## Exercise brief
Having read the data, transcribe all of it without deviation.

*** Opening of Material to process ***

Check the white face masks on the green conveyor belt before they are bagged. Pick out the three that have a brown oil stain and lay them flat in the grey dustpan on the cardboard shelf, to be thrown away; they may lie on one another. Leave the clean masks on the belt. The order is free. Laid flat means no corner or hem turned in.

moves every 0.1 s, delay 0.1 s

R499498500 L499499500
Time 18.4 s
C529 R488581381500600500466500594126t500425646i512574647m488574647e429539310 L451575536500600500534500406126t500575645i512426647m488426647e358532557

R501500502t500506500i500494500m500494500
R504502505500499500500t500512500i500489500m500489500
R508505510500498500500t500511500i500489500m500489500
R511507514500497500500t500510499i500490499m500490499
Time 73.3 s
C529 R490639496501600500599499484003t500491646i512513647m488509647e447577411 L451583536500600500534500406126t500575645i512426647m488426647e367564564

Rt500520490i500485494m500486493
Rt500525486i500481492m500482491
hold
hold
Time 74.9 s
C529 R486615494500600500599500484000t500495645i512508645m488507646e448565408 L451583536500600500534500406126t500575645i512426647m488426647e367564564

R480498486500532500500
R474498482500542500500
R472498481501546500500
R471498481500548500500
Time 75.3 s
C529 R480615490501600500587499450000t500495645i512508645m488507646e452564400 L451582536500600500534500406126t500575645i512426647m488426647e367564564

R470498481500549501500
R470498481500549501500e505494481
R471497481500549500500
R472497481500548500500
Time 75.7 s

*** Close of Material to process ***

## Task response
Check the white face masks on the green conveyor belt before they are bagged. Pick out the three that have a brown oil stain and lay them flat in the grey dustpan on the cardboard shelf, to be thrown away; they may lie on one another. Leave the clean masks on the belt. The order is free. Laid flat means no corner or hem turned in.

moves every 0.1 s, delay 0.1 s

R499498500 L499499500
Time 18.4 s
C529 R488581381500600500466500594126t500425646i512574647m488574647e429539310 L451575536500600500534500406126t500575645i512426647m488426647e358532557

R501500502t500506500i500494500m500494500
R504502505500499500500t500512500i500489500m500489500
R508505510500498500500t500511500i500489500m500489500
R511507514500497500500t500510499i500490499m500490499
Time 73.3 s
C529 R490639496501600500599499484003t500491646i512513647m488509647e447577411 L451583536500600500534500406126t500575645i512426647m488426647e367564564

Rt500520490i500485494m500486493
Rt500525486i500481492m500482491
hold
hold
Time 74.9 s
C529 R486615494500600500599500484000t500495645i512508645m488507646e448565408 L451583536500600500534500406126t500575645i512426647m488426647e367564564

R480498486500532500500
R474498482500542500500
R472498481501546500500
R471498481500548500500
Time 75.3 s
C529 R480615490501600500587499450000t500495645i512508645m488507646e452564400 L451582536500600500534500406126t500575645i512426647m488426647e367564564

R470498481500549501500
R470498481500549501500e505494481
R471497481500549500500
R472497481500548500500
Time 75.7 s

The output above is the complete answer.